Zambia is a land-linked country at the northern end of the heart of southern Africa. At independence, some 50 years ago, it had about 4 million inhabitants. Today there are 13 million people. Out of these about 51 per cent (or 6.6 million) are women and about 2.5 million are youths between the ages of 15 and 35. Among the youths, 17 per cent are unemployed out of which a majority (or 22 per cent of the youths) live in urban areas. Out of the 13 million Zambians, 61 per cent of the people (or 8 million), live in rural areas. 1

In terms of accessibility, the Internet is reasonably available in Zambia. According to the Zambia Central Statistical Office (CSO) and the Zambia Information and Communications Technology Authority (ZICTA), in 2012 there were about 2 million internet and 76, 000 mobile phone users in the country. This represented nearly 14 per cent of the population. In that year, Zambia was ranked 93rd in internet usage in the world.

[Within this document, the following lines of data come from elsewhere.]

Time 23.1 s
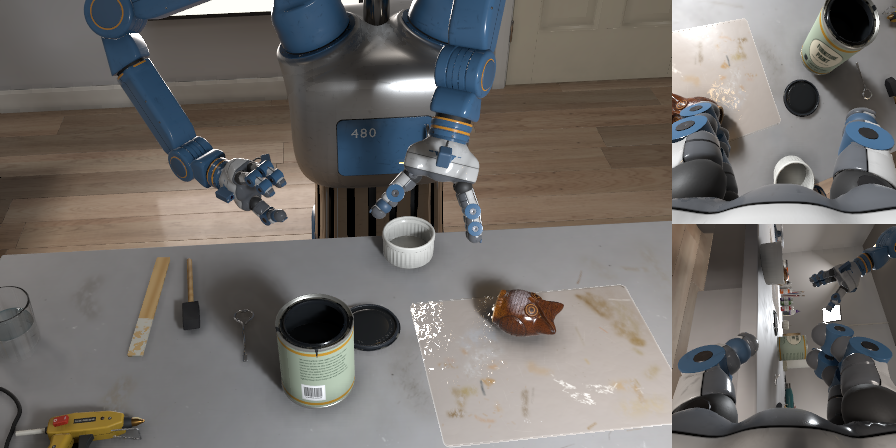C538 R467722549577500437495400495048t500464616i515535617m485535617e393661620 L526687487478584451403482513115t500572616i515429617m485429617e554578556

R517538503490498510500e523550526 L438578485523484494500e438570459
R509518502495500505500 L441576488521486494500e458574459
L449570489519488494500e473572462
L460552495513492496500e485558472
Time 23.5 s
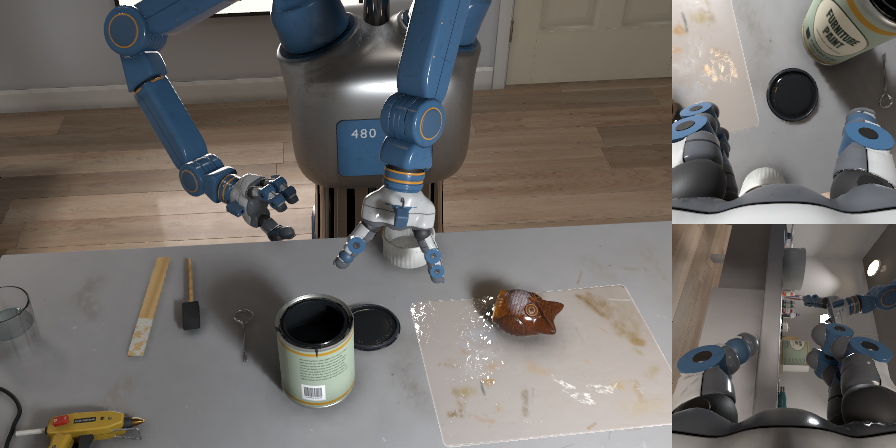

This was a giant leap forward compared to position 160 which Zambia occupied a mere three years before, in 2009, when only 816,200 Zambian residents had access to the internet.2

This chapter explores how bloggers in two online publications, the Zambian Watchdog, and Zambia Reports reflected upon and represented the two women politicians during the 90-day transition period that lasted from October 2014 to January 2015. The two women are Kaseba and Silvia Masebo who in this instance, are representative of the articulate and emerging women leaders in Zambia.

In particular, the chapter necessarily focuses on the manner in which the two women were ‘framed’ in both publications’ blogs, on the day they made the momentous announcements.